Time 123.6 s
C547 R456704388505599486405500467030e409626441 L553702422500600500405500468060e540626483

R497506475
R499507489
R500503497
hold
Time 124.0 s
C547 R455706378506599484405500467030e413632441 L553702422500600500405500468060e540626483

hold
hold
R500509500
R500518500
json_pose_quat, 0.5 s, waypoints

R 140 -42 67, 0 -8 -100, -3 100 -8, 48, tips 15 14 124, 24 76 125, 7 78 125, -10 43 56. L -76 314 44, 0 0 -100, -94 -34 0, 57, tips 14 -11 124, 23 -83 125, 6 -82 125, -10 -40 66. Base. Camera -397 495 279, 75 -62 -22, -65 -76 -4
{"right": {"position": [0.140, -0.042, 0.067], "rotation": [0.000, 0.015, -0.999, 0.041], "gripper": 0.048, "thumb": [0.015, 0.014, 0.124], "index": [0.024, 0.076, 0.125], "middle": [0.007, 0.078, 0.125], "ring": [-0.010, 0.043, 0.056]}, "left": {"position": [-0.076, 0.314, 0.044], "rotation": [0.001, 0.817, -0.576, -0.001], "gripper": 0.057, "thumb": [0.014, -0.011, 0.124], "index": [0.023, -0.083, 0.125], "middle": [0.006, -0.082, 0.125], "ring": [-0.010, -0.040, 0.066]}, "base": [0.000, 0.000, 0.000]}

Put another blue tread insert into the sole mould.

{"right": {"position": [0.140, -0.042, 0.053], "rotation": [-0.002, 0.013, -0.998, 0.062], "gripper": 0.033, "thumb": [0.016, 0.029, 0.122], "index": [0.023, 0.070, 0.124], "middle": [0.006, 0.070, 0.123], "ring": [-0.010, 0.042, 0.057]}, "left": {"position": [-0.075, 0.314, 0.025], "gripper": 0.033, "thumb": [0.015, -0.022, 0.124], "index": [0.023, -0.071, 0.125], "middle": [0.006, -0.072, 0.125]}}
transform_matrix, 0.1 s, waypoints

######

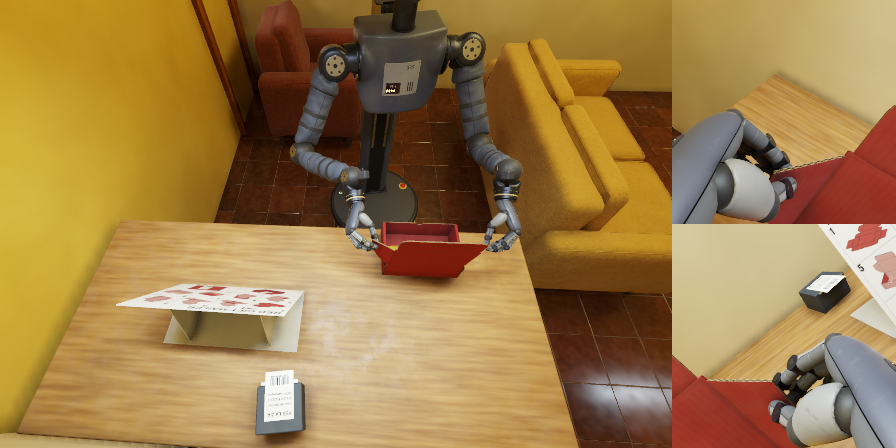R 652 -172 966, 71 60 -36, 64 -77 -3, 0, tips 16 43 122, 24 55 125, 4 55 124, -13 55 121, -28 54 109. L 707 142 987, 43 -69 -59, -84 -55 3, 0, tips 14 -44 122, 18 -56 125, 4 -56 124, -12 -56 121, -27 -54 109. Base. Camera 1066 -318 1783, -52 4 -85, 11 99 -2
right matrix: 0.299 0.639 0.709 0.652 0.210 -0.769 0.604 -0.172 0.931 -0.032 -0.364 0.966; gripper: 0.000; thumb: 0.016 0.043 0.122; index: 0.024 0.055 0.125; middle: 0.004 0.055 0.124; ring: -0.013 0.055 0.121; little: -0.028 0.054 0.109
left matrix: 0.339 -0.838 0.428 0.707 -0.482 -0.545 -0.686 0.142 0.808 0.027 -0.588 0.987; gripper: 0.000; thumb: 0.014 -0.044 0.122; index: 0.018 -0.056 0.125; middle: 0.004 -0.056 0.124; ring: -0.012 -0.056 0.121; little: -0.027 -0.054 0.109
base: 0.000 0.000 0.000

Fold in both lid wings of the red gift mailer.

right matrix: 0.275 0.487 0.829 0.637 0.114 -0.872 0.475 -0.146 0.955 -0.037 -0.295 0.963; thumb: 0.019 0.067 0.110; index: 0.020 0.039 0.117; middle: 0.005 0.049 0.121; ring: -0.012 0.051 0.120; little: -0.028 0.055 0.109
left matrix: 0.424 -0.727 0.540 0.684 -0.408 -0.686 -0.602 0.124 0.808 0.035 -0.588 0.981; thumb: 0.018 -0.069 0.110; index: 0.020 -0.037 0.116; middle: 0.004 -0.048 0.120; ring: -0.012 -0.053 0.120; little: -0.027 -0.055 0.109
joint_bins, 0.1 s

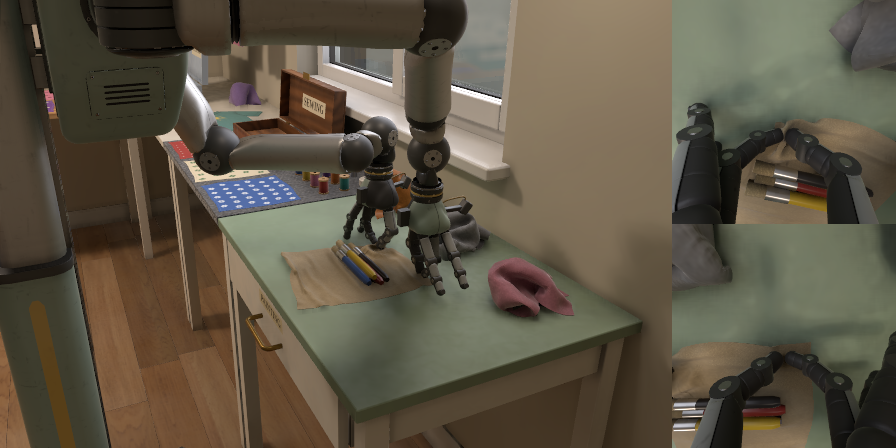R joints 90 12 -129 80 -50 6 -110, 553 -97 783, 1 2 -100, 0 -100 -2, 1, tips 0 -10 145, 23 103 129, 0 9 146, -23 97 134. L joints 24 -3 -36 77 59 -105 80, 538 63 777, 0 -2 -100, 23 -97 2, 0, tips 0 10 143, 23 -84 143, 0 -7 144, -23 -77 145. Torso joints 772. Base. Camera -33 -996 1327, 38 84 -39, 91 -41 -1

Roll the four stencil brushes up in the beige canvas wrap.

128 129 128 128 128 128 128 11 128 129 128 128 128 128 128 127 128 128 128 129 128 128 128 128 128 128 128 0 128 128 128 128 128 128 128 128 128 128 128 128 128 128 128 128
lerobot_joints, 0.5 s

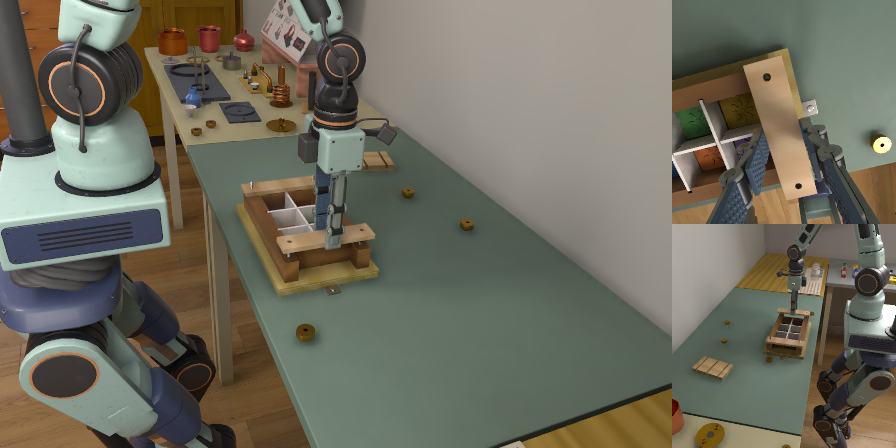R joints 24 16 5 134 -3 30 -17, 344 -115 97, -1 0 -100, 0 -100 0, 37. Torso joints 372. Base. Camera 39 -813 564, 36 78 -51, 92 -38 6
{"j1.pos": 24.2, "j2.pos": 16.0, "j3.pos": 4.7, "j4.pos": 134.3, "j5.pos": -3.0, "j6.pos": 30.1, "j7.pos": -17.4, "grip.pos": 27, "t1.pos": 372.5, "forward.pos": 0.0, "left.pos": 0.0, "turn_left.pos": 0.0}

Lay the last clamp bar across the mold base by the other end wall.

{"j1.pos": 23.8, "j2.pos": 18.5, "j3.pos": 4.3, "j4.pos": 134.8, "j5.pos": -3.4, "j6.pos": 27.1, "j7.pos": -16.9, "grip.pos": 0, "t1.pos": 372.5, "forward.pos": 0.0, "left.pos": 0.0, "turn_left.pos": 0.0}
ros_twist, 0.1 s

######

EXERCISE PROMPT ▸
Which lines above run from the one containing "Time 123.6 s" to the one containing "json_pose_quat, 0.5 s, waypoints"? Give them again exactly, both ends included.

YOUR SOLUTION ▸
Time 123.6 s
C547 R456704388505599486405500467030e409626441 L553702422500600500405500468060e540626483

R497506475
R499507489
R500503497
hold
Time 124.0 s
C547 R455706378506599484405500467030e413632441 L553702422500600500405500468060e540626483

hold
hold
R500509500
R500518500
json_pose_quat, 0.5 s, waypoints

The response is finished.